16. A liposome comprising the conjugate of claim 4.

17. The liposome of claim 16, further comprising a therapeutic agent.

18. The liposome of claim 16, wherein the therapeutic agent is α-galactosidase.

19. A method of treatment comprising administering therapeutically effective amount of the liposome of claim 17, together with pharmaceutically acceptable excipients or carriers, to a subject having Fabry disease.

Description

BRIEF DESCRIPTION OF THE DRAWINGS

(1) FIG. 1. Assembly illustrating the method for the preparation of vesicles of the invention (Abbreviations: R: High-pressure vessel; V: Valve; P: Pump; F: Flow-meter; H: Heat-exchanger; ST: Stirrer; FL: Filter; TI: Temperature Indicator; PIC: Pressure indicator and Controller; C: Collector; RD: Rupture Disc)

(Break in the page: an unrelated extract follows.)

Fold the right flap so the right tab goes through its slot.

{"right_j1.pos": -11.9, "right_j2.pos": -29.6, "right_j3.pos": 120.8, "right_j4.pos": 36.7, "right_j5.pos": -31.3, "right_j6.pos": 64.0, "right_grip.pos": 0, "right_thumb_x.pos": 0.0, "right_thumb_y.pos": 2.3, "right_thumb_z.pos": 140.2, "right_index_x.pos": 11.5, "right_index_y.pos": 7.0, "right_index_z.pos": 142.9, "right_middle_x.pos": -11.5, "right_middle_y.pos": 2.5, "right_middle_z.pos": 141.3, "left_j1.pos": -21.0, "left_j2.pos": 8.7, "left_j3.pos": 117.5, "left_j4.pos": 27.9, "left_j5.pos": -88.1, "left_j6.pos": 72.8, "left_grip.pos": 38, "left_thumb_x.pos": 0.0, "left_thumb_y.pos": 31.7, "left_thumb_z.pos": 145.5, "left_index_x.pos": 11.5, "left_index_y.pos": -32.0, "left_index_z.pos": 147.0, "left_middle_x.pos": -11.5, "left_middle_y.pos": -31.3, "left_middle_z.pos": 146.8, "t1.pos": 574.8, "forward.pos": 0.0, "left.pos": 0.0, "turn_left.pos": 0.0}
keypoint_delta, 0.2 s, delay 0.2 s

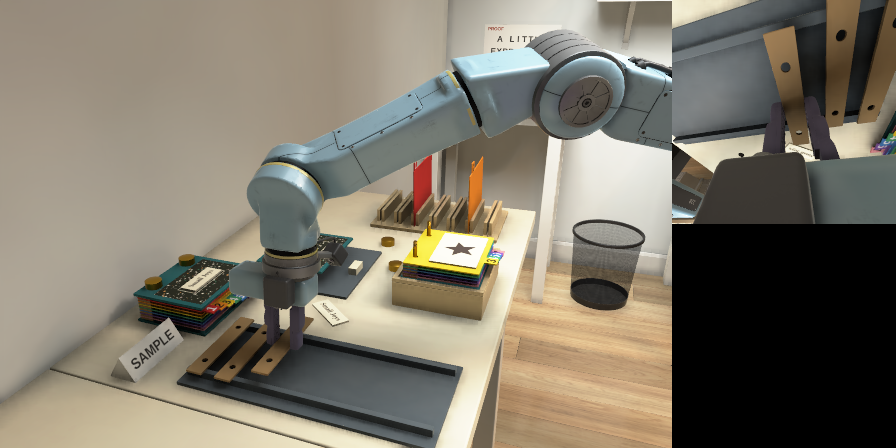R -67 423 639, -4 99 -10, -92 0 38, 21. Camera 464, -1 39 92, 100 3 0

(2) FIG. 2. Particle-size distribution of vesicles containing conjugates of the invention (with ether bond, in dashed line) and vesicles containing conjugates with carbamate bond (in solid line). In the figure it is shown that the former have a monomodal distribution, while the latter show a bimodal, less homogeneous distribution.

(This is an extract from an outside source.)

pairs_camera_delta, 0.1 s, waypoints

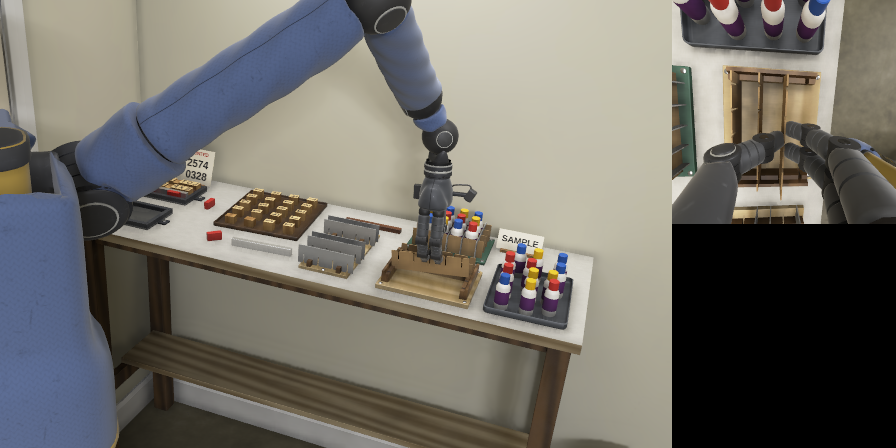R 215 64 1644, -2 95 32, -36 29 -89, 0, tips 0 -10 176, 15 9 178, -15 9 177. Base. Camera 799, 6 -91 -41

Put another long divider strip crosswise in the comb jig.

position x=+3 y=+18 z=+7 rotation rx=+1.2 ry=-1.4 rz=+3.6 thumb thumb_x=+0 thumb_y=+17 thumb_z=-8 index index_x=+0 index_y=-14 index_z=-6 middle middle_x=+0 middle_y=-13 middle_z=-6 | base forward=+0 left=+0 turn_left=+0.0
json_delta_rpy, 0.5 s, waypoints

(3) FIG. 3. Confocal images showing the results of the internalization experiments for liposomes bearing no conjugate, bearing DPPC:Col:Col-PEG-RGD(ether) and bearing DPPC:Col:Col-PEG-RGD(carbamate).

(4) Left-hand side, middle and right-hand side columns correspond to Transmission (Cells), Green Channel (Lysosomes) and Red Channel (DiD) respectively. Upper, middle and lower rows correspond to DPPC:Col:Col-PEG-RGD(ether), DPPC:Col:Col-PEG-RGD(carbamate) and DPPC:Col respectively.

(5) FIG. 4. Shows the fluorescence intensity associated to the cells that have internalized the DID-labelled liposomes. It is shown that this internalisation is significantly higher when using DPPC:Col:Col-PEG-RGD(ether) liposomes than when using DPPC:Col:Col-PEG-RGD(carbamate) and DPPC:Col liposomes.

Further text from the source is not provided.